Ideally, the design model will justify, or at least rationalize, most of the software modules. Developing a design model for an existing code base is enlightening; it provides insight as to how the overall system fits together. It is reasonable to expect that several parts of the system exist for reasons no longer known and for which no reasonable speculation can be attempted.
For classes that fall outside of the design model, use the following guidelines:
- If the class has a single method, try to better model it as part of an existing class. Frequently, classes designed as helper classes to another class are better off being combined into the base class they assist.
- Attempt to combine several classes into a new class that satisfies a design objective. The goal is to consolidate the functionality of several types into a single class that captures a broader domain concept than the previous finer-grained classes. For example, rather than have classes to manage device access, to filter information to and from the devices, and to control the device, combine them into a single device controller object with methods that perform the activities previously spread out among several classes.
- If the class does not contain state information of any kind, consider rewriting it as a function.
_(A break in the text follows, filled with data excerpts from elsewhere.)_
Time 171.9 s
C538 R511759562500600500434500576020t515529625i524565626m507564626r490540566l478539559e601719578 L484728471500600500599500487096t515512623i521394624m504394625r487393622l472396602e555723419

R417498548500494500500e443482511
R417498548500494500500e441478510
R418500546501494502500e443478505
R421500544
Potentially, some parts of the system may be best modeled as functions that can be accessed throughout various parts of the system without restriction.
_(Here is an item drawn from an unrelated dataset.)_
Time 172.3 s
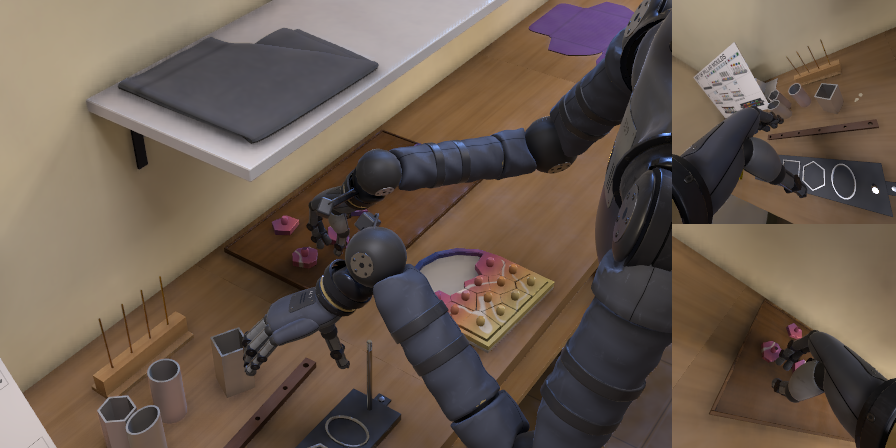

Examine the design and find similar subsystems. These are reuse candidates. As part of program maintenance, engage in refactoring of the code base to reuse code between similar subsystems (see the Spaghetti Code solution for a detailed description of software refactoring).
Functional Decomposition is based upon discrete functions for the purpose of data manipulation, for example, the use of Jackson Structured Programming. Functions are often methods within an object-oriented environment. The partitioning of functions is based upon a different paradigm, which leads to a different grouping of functions and associated data.
The simple example in figure below shows a functional version of a customer loan scenario:
- Adding a new customer.
- Updating a customer address.
- Calculating a loan to a customer.
- Calculating the interest on a loan.
- Calculating a payment schedule for a customer loan.
- Altering a payment schedule.
Next figure then shows the object-oriented view of a customer loan application. The previous functions map to object methods.
If too much work has already been invested in a system plagued by Functional Decomposition, you may be able to salvage things by taking an approach similar to the alternative approach addressed in the Blob AntiPattern.
Instead of a bottom-up refactoring of the whole class hierarchy, you may be able to extend the "main routine" class to a "coordinator" class that manages all or most of the system's functionality.
Function classes can then be "massaged" into quasi-object-oriented classes by combining them and beefing them up to carry out some of their own processing at the direction of the modified "coordinator" class. This process may result in a class hierarchy that is more workable.
Applicability To Other Viewpoints And Scales
Both architectural and managerial viewpoints play key roles in either initial prevention or ongoing policing against the Functional Decomposition AntiPattern. If a correct object-oriented architecture was initially planned and the problem occurred in the development stages, then it is a management challenge to enforce the initial architecture.
Likewise, if the cause was a general lack of incorrect architecture initially, then it is still a management challenge to recognize this, put the brakes on, and get architectural help—the sooner the cheaper.